A doutrina Marcelo
Em janeiro, seremos novamente chamados a votar. Talvez seja hora de deixarmos de encarar as eleições presidenciais como concursos de mera popularidade ou simpatia.
Dentro de poucos meses, a década de Marcelo chegará ao fim. Chegou a Belém com epíteto de popular, o Presidente dos afetos, sincero nos abraços. Marselfie tornou-se vocábulo e aplicação de telemóvel e a presidência, depois de 10 anos de Cavaco, parecia ter voltado ao povo. A estabilidade era o mote e a relação próxima com António Costa foi o motor para a conseguir.
Fracassado o objetivo de bater os 70% da reeleição de Soares, o segundo mandato trouxe-nos um Presidente manifestamente diferente. A presidência popular fechou-se em Belém, a relação com Costa arrefeceu e a estabilidade tão apregoada durante a campanha da reeleição, em menos de 1 ano, deixou de existir.
Logo em 2021, com uma crise orçamental à vista, antevendo que as autárquicas seriam duras para o PCP, Marcelo avisou que um chumbo do OE levar-nos-ia a eleições. Nunca tendo acontecido em 50 anos de democracia, o constitucionalista Presidente tinha uma oportunidade de criar jurisprudência política. E criou. Diabolizando os duodécimos, irresponsabilizando os partidos da geringonça e ignorando o mandato parlamentar dos deputados eleitos, mandou o país para legislativas antecipadas.
Seguiu-se a maioria absoluta. É certo e sabido que ninguém esperava aquele resultado, mas Marcelo, antevendo que o seu papel estava a mudar, avisou que nunca abdicaria do poder da dissolução. Talvez sem imaginar a quantidade de vezes que o viria a utilizar. Ia sucessivamente avisando que mantinha o poder, e quando a relação com Costa conheceu um novo fundo, a oportunidade apareceu. O Presidente voltava a dar um forte chega para lá ao parlamentarismo, ignorou a doutrina de Sampaio e, como tinha prometido, tornou a maioria um resultado de um homem só. Para além disto, dissolveu a AR dos Açores uma vez, depois de um Orçamento chumbado, e a da Madeira já soma duas dissoluções – uma das quais, de constitucionalidade duvidosa.
Chegados agora à terceira dissolução da Assembleia da República, é evidente que temos de perguntar – É Marcelo responsável pela instabilidade? Pelo menos, agente principal é. Enquanto tentava estar no meio do regime, enquanto tentava que a sua popularidade servisse para que nada se passasse sem ele, permitiu um esvaziamento total do cargo que prometeu defender. Recusou outras ferramentas que a Constituição lhe dava, por se cingir a uma visão profundamente restritiva dos seus poderes. Quando um exército restringe o seu armamento à bomba nuclear, fica sem raio de ação numa variedade ampla de situações que não a justificam.

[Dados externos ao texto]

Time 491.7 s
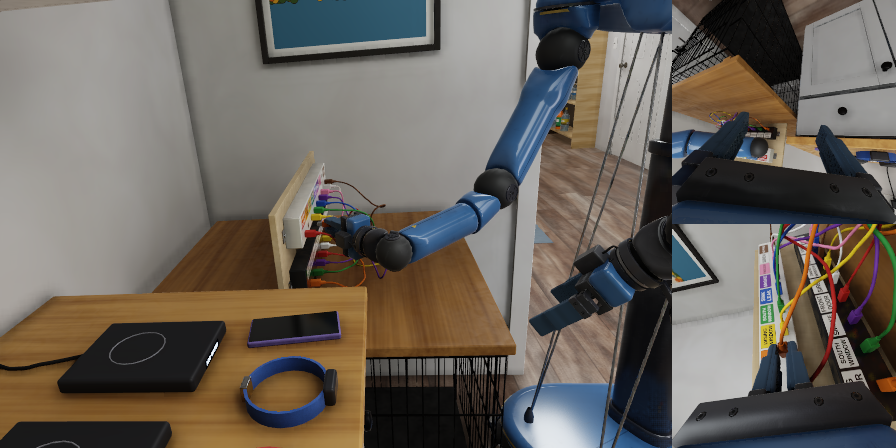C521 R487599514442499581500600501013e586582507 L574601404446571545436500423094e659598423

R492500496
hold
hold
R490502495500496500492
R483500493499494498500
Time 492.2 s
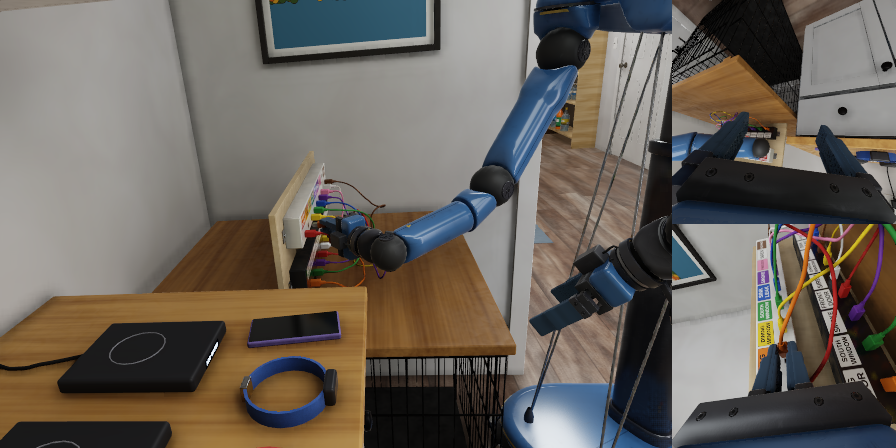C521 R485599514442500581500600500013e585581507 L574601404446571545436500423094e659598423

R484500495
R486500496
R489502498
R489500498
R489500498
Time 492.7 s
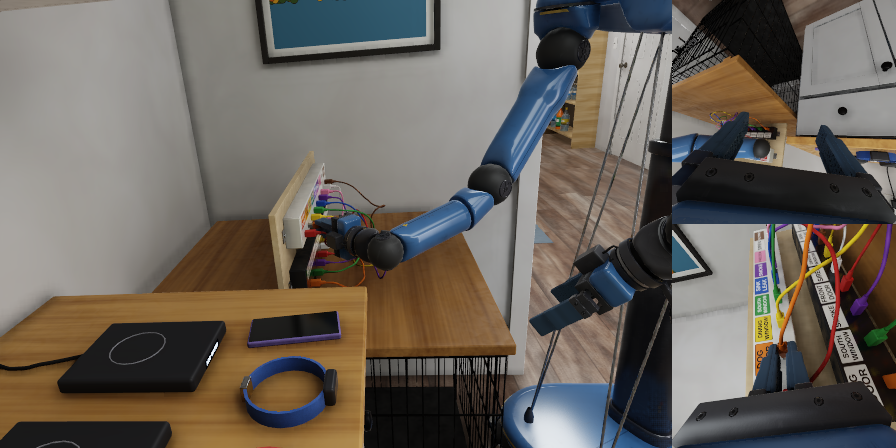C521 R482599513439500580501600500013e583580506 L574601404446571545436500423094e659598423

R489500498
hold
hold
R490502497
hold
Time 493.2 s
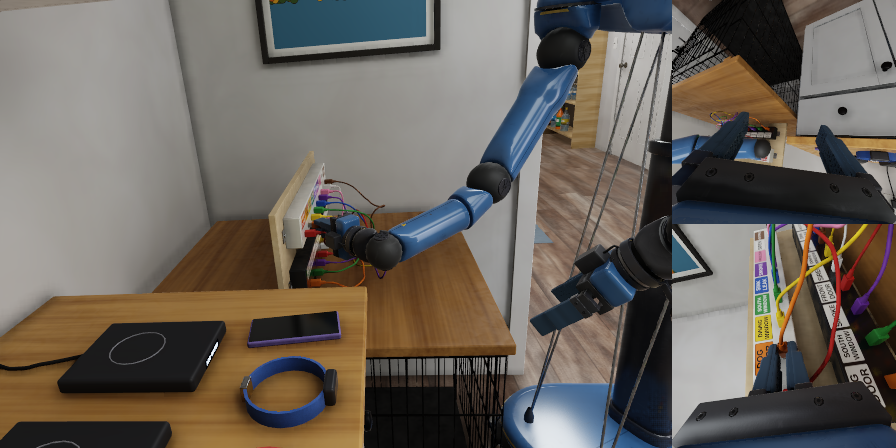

Não, não acho que Marcelo seja responsável por esta crise, nem creio que tivesse outra alternativa que não a dissolução. Penso, no entanto, que Marcelo, que começou beijoqueiro, acabou dissolvente. Ao tentar estabilizar o regime, tomando o papel de seu ator central, terminou responsável por uma doutrina que mais do que limitar os poderes presidenciais, os restringe a mero Truman da vida política portuguesa. Marcelo diminuiu Belém a um simples portador da bomba.
O Presidente tornou banal a sua palavra e viu-se obrigado, neste final de mandato, a gerir silêncios, ao invés da magistratura de influência. Para se tentar colocar no âmago do regime foram várias as estocadas que deu no parlamentarismo. A dissolução do Parlamento em caso de chumbo da proposta de OE e a redução das eleições a escolhas diretas de Primeiros-Ministros disso são exemplos. A visão foi sempre esta: restringir a independência, autonomia e responsabilidade dos deputados.
Em janeiro, seremos novamente chamados a votar. Talvez seja hora de deixarmos de encarar as eleições presidenciais como concursos de mera popularidade ou simpatia. Hoje, talvez como nunca desde ‘76, ouvirmos a interpretação que os candidatos fazem dos poderes constitucionais da presidência é fulcral. Nestes anos de instabilidade que podemos estar para viver vai ser vital que Belém, mais do que um ator, seja um árbitro. Um árbitro que não reduza a sua ação ao cartão vermelho. Dar posse a líderes que não tenham sido sufragados, como Marcelo o entende, pode ser um elemento crucial do papel presidencial. Tão ou mais importante do que evitar criar novos cenários de dissolução.